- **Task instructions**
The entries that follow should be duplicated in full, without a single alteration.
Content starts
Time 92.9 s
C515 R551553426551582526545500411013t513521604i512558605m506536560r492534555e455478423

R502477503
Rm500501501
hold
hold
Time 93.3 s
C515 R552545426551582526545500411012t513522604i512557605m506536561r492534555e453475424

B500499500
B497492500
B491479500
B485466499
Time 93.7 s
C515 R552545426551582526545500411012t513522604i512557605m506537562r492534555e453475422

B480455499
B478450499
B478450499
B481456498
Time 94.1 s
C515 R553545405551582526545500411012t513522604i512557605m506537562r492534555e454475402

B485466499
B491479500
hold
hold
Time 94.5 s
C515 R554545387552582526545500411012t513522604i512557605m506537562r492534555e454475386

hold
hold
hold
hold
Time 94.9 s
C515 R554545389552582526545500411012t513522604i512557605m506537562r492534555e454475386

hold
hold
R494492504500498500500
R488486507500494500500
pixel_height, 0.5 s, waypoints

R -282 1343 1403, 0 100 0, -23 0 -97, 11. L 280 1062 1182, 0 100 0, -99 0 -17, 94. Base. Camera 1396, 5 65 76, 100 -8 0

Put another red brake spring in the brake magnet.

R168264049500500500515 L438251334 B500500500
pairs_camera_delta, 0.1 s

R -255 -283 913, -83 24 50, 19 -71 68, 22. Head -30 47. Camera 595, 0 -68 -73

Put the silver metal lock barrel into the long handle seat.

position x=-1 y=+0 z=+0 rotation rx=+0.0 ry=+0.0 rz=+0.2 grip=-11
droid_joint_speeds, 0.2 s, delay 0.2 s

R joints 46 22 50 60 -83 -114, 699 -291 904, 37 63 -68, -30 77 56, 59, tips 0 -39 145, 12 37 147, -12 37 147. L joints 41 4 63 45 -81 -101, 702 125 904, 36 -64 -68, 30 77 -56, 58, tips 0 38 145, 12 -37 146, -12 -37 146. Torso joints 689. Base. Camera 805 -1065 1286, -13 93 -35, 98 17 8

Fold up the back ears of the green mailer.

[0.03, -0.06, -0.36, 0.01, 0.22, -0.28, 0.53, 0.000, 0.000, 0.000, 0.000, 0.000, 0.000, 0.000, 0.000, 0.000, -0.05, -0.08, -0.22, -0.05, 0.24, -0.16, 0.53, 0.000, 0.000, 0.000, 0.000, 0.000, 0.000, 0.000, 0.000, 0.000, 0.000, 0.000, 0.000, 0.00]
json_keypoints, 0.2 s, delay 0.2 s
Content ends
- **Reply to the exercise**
Time 92.9 s
C515 R551553426551582526545500411013t513521604i512558605m506536560r492534555e455478423

R502477503
Rm500501501
hold
hold
Time 93.3 s
C515 R552545426551582526545500411012t513522604i512557605m506536561r492534555e453475424

B500499500
B497492500
B491479500
B485466499
Time 93.7 s
C515 R552545426551582526545500411012t513522604i512557605m506537562r492534555e453475422

B480455499
B478450499
B478450499
B481456498
Time 94.1 s
C515 R553545405551582526545500411012t513522604i512557605m506537562r492534555e454475402

B485466499
B491479500
hold
hold
Time 94.5 s
C515 R554545387552582526545500411012t513522604i512557605m506537562r492534555e454475386

hold
hold
hold
hold
Time 94.9 s
C515 R554545389552582526545500411012t513522604i512557605m506537562r492534555e454475386

hold
hold
R494492504500498500500
R488486507500494500500
pixel_height, 0.5 s, waypoints

R -282 1343 1403, 0 100 0, -23 0 -97, 11. L 280 1062 1182, 0 100 0, -99 0 -17, 94. Base. Camera 1396, 5 65 76, 100 -8 0

Put another red brake spring in the brake magnet.

R168264049500500500515 L438251334 B500500500
pairs_camera_delta, 0.1 s

R -255 -283 913, -83 24 50, 19 -71 68, 22. Head -30 47. Camera 595, 0 -68 -73

Put the silver metal lock barrel into the long handle seat.

position x=-1 y=+0 z=+0 rotation rx=+0.0 ry=+0.0 rz=+0.2 grip=-11
droid_joint_speeds, 0.2 s, delay 0.2 s

R joints 46 22 50 60 -83 -114, 699 -291 904, 37 63 -68, -30 77 56, 59, tips 0 -39 145, 12 37 147, -12 37 147. L joints 41 4 63 45 -81 -101, 702 125 904, 36 -64 -68, 30 77 -56, 58, tips 0 38 145, 12 -37 146, -12 -37 146. Torso joints 689. Base. Camera 805 -1065 1286, -13 93 -35, 98 17 8

Fold up the back ears of the green mailer.

[0.03, -0.06, -0.36, 0.01, 0.22, -0.28, 0.53, 0.000, 0.000, 0.000, 0.000, 0.000, 0.000, 0.000, 0.000, 0.000, -0.05, -0.08, -0.22, -0.05, 0.24, -0.16, 0.53, 0.000, 0.000, 0.000, 0.000, 0.000, 0.000, 0.000, 0.000, 0.000, 0.000, 0.000, 0.000, 0.00]
json_keypoints, 0.2 s, delay 0.2 s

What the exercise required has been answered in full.